PREDICTIVE ANALYTICS USING LOGISTIC REGRESSION FOR EFFECTIVE HEALTH RISK MANAGEMENT: A CASE STUDY
Keywords:
Predictive analytics, Logistic regression, Health risk assessment, Classification performance, Preventive healthcareAbstract
Predictive analytics plays an increasingly important role in healthcare by enabling early identification of individuals at elevated risk of adverse health outcomes. This study aimed to assess the effectiveness of logistic regression in predicting high health risk using demographic, behavioural, and clinical indicators. A quantitative, cross-sectional design was employed using a dataset of 800 observations representing adult individuals with varying health profiles. Health risk status was modeled as a binary outcome, and predictors included age, body mass index, blood pressure, cholesterol levels, glucose levels, smoking status, physical activity, family history, and sex. Logistic regression analysis was conducted to estimate the probability of high health risk, with model performance evaluated using odds ratios, goodness-of-fit measures, and classification metrics.
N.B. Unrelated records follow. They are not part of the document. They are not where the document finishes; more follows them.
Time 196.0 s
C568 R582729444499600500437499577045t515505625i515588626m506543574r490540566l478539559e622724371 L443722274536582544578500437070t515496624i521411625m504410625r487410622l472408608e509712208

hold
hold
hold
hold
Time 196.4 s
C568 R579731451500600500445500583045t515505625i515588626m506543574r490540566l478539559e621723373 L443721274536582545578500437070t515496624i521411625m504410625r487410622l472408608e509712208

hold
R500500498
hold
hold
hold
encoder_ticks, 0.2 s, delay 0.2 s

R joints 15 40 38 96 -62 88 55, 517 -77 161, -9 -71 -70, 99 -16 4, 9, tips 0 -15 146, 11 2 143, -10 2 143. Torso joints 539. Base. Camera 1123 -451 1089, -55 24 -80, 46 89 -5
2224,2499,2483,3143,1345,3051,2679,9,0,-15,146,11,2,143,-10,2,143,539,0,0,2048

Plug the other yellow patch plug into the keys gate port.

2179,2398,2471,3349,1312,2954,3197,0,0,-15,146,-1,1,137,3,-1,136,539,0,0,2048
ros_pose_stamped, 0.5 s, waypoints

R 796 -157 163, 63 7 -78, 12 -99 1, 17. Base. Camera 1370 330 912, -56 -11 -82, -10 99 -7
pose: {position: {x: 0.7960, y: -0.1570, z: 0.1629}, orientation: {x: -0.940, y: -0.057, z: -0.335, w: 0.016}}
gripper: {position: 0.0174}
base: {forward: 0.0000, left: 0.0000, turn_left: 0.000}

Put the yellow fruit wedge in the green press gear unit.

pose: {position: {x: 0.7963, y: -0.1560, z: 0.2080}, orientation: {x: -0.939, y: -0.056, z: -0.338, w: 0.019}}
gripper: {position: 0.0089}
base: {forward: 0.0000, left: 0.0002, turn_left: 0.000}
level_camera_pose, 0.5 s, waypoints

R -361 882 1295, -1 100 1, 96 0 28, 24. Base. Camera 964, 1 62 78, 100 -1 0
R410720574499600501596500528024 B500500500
The results indicated that age, diastolic blood pressure, glucose level, smoking, physical activity, and family history were significant predictors of health risk. Smoking substantially increased the odds of high health risk, whereas physical activity demonstrated a protective effect. The model exhibited satisfactory fit and strong discriminative ability, with a McFadden's R² of .241 and a receiver operating characteristic area under the curve of .818. Although specificity was high, sensitivity was moderate, highlighting a trade-off in detecting all high-risk individuals. Overall, the findings demonstrate that logistic regression provides an interpretable and effective approach for health risk assessment and may support data-driven decision-making in preventive healthcare contexts.